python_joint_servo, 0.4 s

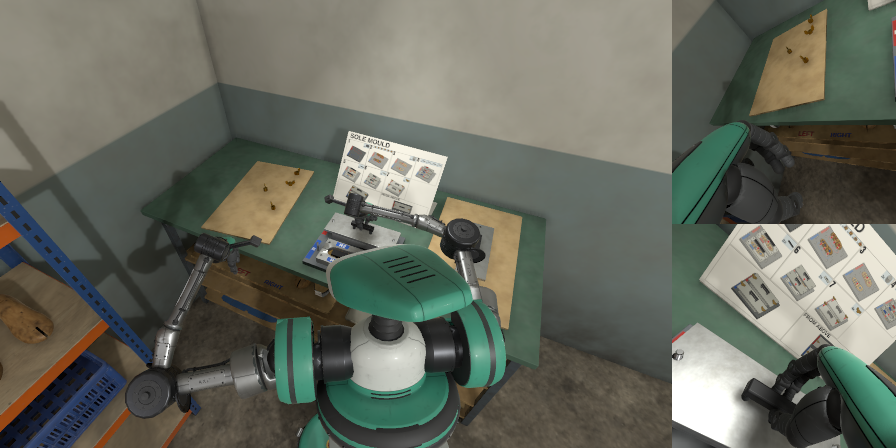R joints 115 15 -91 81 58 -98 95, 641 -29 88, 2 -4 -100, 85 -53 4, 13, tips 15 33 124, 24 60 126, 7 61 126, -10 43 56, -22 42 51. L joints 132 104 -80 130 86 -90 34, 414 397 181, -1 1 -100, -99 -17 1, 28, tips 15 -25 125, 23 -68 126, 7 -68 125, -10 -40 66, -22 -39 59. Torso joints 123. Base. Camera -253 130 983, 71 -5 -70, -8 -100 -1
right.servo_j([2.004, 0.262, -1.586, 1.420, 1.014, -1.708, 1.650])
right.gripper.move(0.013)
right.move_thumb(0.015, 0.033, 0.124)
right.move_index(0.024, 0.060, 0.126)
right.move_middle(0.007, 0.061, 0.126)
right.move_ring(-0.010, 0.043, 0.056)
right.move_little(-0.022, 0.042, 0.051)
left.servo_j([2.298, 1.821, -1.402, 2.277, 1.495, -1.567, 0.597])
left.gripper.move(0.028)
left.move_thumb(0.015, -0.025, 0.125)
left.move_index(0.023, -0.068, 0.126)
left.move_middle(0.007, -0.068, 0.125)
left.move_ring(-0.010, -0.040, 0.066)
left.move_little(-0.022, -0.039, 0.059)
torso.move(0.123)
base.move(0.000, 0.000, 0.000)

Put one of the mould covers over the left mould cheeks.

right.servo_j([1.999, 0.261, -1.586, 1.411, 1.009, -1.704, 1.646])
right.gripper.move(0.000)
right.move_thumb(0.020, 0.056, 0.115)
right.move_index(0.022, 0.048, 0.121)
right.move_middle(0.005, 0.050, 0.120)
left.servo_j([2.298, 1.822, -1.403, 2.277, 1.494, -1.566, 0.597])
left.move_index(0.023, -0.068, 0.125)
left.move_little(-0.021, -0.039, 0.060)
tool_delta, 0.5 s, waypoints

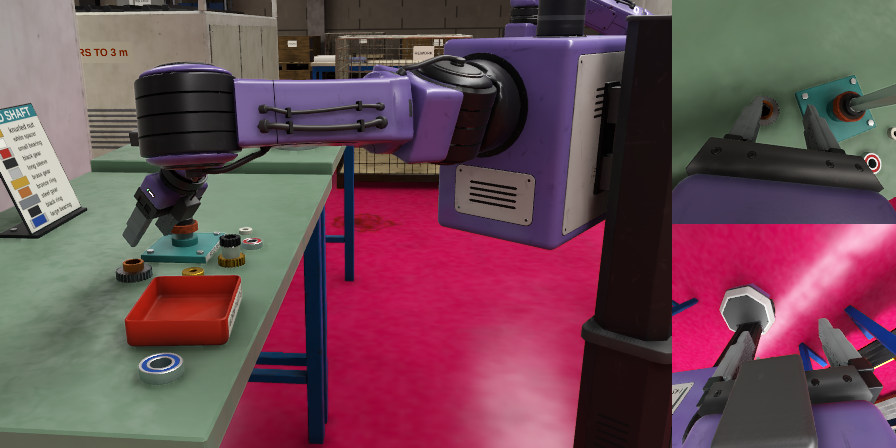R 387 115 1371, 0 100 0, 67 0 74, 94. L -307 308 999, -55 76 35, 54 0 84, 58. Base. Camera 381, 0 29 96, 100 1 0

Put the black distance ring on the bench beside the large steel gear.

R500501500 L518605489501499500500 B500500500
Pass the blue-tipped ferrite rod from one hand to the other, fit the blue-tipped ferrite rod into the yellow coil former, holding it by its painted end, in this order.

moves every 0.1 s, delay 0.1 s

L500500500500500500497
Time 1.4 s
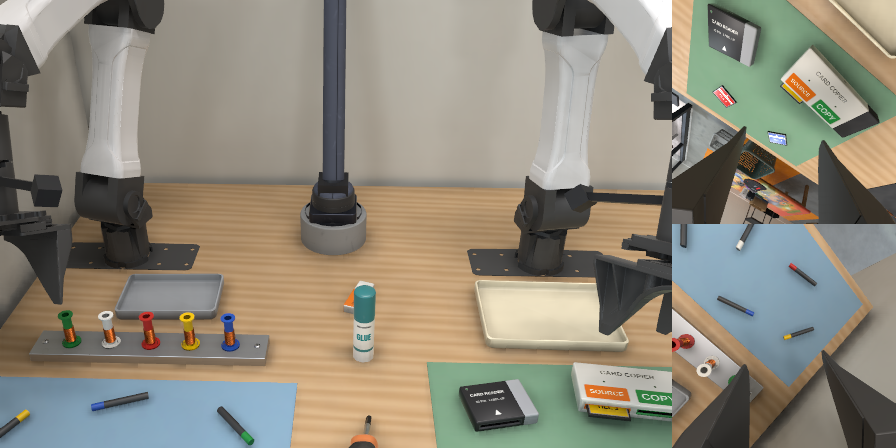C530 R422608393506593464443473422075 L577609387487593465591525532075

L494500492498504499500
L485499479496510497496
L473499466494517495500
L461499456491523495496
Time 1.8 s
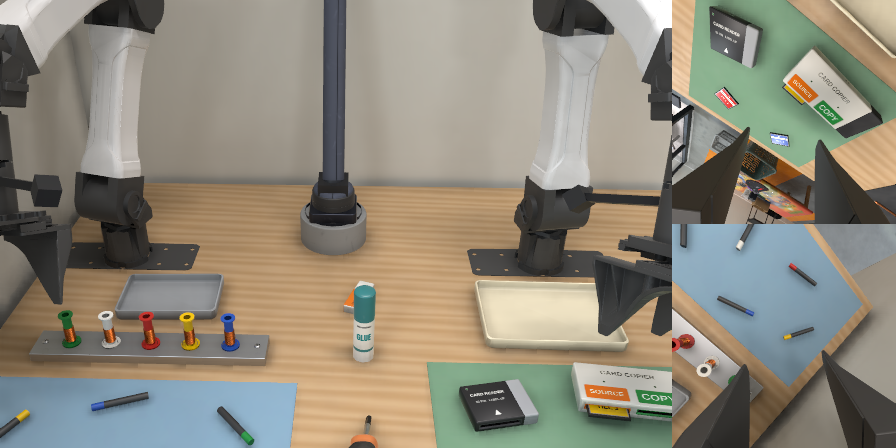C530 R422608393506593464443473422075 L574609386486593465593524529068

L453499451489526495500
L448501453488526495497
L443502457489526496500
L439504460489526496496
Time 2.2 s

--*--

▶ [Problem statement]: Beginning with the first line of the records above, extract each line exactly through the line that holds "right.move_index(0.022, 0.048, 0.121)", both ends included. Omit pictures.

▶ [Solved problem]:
python_joint_servo, 0.4 s

R joints 115 15 -91 81 58 -98 95, 641 -29 88, 2 -4 -100, 85 -53 4, 13, tips 15 33 124, 24 60 126, 7 61 126, -10 43 56, -22 42 51. L joints 132 104 -80 130 86 -90 34, 414 397 181, -1 1 -100, -99 -17 1, 28, tips 15 -25 125, 23 -68 126, 7 -68 125, -10 -40 66, -22 -39 59. Torso joints 123. Base. Camera -253 130 983, 71 -5 -70, -8 -100 -1
right.servo_j([2.004, 0.262, -1.586, 1.420, 1.014, -1.708, 1.650])
right.gripper.move(0.013)
right.move_thumb(0.015, 0.033, 0.124)
right.move_index(0.024, 0.060, 0.126)
right.move_middle(0.007, 0.061, 0.126)
right.move_ring(-0.010, 0.043, 0.056)
right.move_little(-0.022, 0.042, 0.051)
left.servo_j([2.298, 1.821, -1.402, 2.277, 1.495, -1.567, 0.597])
left.gripper.move(0.028)
left.move_thumb(0.015, -0.025, 0.125)
left.move_index(0.023, -0.068, 0.126)
left.move_middle(0.007, -0.068, 0.125)
left.move_ring(-0.010, -0.040, 0.066)
left.move_little(-0.022, -0.039, 0.059)
torso.move(0.123)
base.move(0.000, 0.000, 0.000)

Put one of the mould covers over the left mould cheeks.

right.servo_j([1.999, 0.261, -1.586, 1.411, 1.009, -1.704, 1.646])
right.gripper.move(0.000)
right.move_thumb(0.020, 0.056, 0.115)
right.move_index(0.022, 0.048, 0.121)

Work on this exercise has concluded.